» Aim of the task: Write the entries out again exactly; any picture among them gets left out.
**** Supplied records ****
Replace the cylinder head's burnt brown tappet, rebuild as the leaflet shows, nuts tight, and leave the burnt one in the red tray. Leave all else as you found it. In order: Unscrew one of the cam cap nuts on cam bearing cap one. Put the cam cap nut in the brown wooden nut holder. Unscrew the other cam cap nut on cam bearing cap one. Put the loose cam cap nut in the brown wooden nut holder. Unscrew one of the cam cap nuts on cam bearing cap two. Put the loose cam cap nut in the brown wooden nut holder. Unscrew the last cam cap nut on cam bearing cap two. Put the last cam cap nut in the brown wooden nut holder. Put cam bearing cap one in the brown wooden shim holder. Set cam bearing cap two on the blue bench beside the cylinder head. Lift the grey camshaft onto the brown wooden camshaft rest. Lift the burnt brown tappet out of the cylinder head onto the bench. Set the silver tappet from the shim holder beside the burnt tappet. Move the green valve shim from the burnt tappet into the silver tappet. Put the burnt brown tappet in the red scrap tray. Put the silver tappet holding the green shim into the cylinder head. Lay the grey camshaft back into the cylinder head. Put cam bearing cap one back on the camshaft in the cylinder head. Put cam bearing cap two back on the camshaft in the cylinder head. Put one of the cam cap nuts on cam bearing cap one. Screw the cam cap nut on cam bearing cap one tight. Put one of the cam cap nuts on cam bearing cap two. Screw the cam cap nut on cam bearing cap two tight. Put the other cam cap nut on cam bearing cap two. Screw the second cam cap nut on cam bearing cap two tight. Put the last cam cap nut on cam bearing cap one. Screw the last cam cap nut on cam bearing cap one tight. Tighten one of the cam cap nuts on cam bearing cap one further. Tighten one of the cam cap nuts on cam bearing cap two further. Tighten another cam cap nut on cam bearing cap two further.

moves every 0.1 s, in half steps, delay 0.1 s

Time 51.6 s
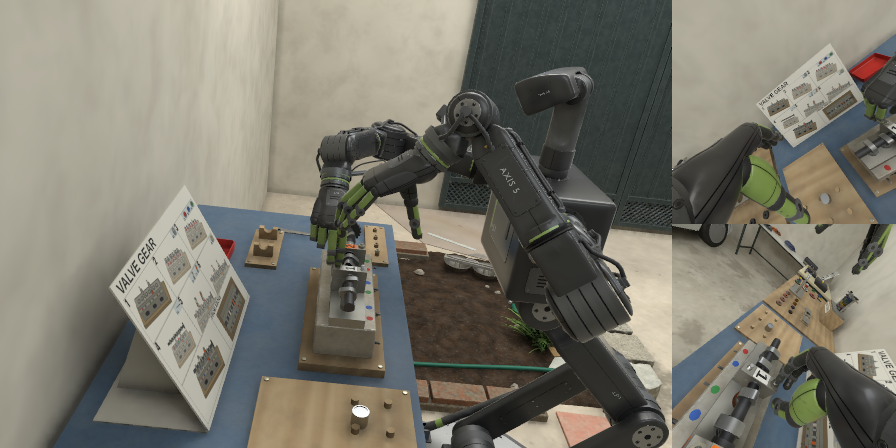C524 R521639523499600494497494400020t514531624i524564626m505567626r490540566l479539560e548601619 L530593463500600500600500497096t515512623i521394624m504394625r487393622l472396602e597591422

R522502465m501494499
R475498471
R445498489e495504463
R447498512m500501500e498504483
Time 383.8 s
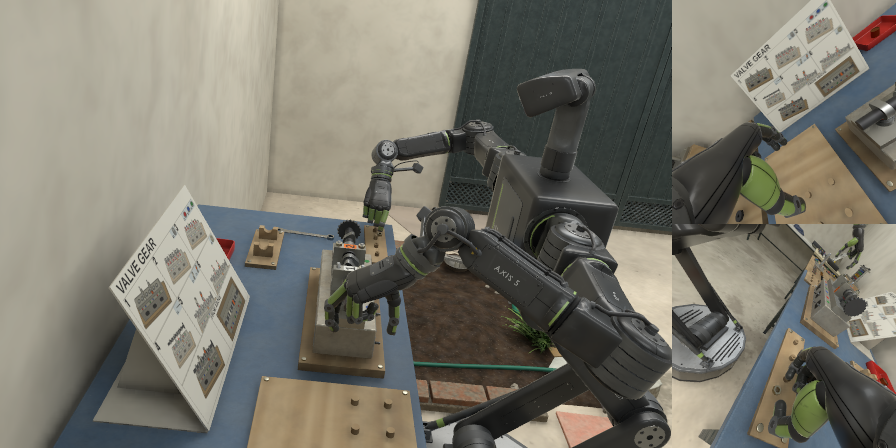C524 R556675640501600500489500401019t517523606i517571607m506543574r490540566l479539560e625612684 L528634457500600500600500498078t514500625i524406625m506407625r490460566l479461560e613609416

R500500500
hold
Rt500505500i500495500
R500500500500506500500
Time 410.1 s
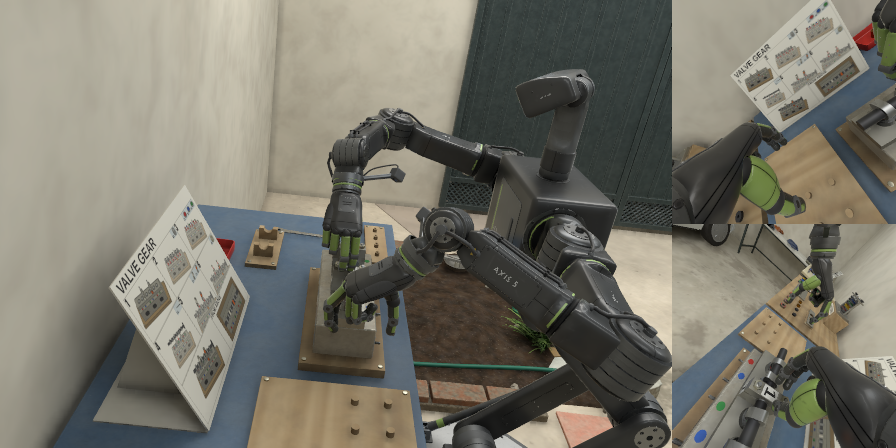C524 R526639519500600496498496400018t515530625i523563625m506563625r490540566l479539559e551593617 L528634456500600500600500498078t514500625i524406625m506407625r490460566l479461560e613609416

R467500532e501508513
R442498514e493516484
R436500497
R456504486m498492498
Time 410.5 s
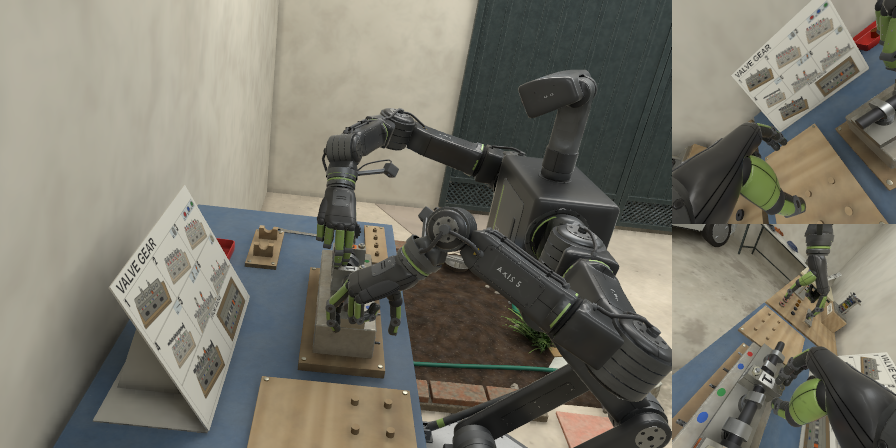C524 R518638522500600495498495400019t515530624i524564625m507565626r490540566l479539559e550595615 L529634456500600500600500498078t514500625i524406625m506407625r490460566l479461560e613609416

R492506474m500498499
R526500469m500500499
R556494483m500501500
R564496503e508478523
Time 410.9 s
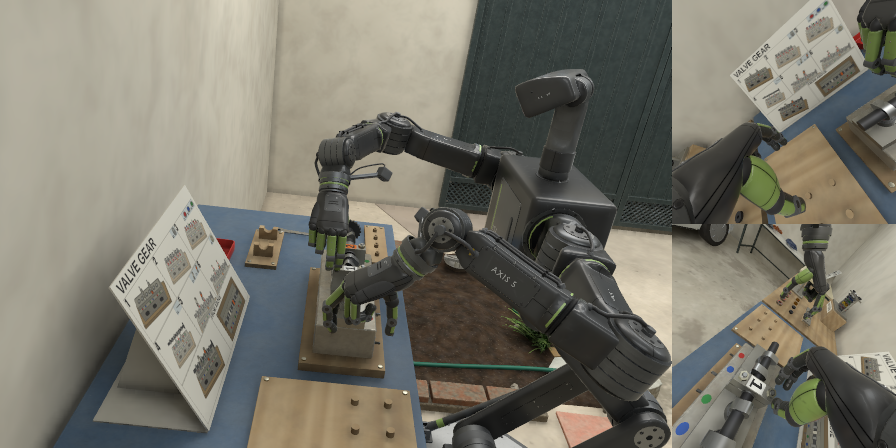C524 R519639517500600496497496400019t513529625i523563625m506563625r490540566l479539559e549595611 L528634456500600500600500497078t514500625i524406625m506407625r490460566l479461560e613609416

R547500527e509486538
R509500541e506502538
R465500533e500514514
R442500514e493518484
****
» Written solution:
Replace the cylinder head's burnt brown tappet, rebuild as the leaflet shows, nuts tight, and leave the burnt one in the red tray. Leave all else as you found it. In order: Unscrew one of the cam cap nuts on cam bearing cap one. Put the cam cap nut in the brown wooden nut holder. Unscrew the other cam cap nut on cam bearing cap one. Put the loose cam cap nut in the brown wooden nut holder. Unscrew one of the cam cap nuts on cam bearing cap two. Put the loose cam cap nut in the brown wooden nut holder. Unscrew the last cam cap nut on cam bearing cap two. Put the last cam cap nut in the brown wooden nut holder. Put cam bearing cap one in the brown wooden shim holder. Set cam bearing cap two on the blue bench beside the cylinder head. Lift the grey camshaft onto the brown wooden camshaft rest. Lift the burnt brown tappet out of the cylinder head onto the bench. Set the silver tappet from the shim holder beside the burnt tappet. Move the green valve shim from the burnt tappet into the silver tappet. Put the burnt brown tappet in the red scrap tray. Put the silver tappet holding the green shim into the cylinder head. Lay the grey camshaft back into the cylinder head. Put cam bearing cap one back on the camshaft in the cylinder head. Put cam bearing cap two back on the camshaft in the cylinder head. Put one of the cam cap nuts on cam bearing cap one. Screw the cam cap nut on cam bearing cap one tight. Put one of the cam cap nuts on cam bearing cap two. Screw the cam cap nut on cam bearing cap two tight. Put the other cam cap nut on cam bearing cap two. Screw the second cam cap nut on cam bearing cap two tight. Put the last cam cap nut on cam bearing cap one. Screw the last cam cap nut on cam bearing cap one tight. Tighten one of the cam cap nuts on cam bearing cap one further. Tighten one of the cam cap nuts on cam bearing cap two further. Tighten another cam cap nut on cam bearing cap two further.

moves every 0.1 s, in half steps, delay 0.1 s

Time 51.6 s
C524 R521639523499600494497494400020t514531624i524564626m505567626r490540566l479539560e548601619 L530593463500600500600500497096t515512623i521394624m504394625r487393622l472396602e597591422

R522502465m501494499
R475498471
R445498489e495504463
R447498512m500501500e498504483
Time 383.8 s
C524 R556675640501600500489500401019t517523606i517571607m506543574r490540566l479539560e625612684 L528634457500600500600500498078t514500625i524406625m506407625r490460566l479461560e613609416

R500500500
hold
Rt500505500i500495500
R500500500500506500500
Time 410.1 s
C524 R526639519500600496498496400018t515530625i523563625m506563625r490540566l479539559e551593617 L528634456500600500600500498078t514500625i524406625m506407625r490460566l479461560e613609416

R467500532e501508513
R442498514e493516484
R436500497
R456504486m498492498
Time 410.5 s
C524 R518638522500600495498495400019t515530624i524564625m507565626r490540566l479539559e550595615 L529634456500600500600500498078t514500625i524406625m506407625r490460566l479461560e613609416

R492506474m500498499
R526500469m500500499
R556494483m500501500
R564496503e508478523
Time 410.9 s
C524 R519639517500600496497496400019t513529625i523563625m506563625r490540566l479539559e549595611 L528634456500600500600500497078t514500625i524406625m506407625r490460566l479461560e613609416

R547500527e509486538
R509500541e506502538
R465500533e500514514
R442500514e493518484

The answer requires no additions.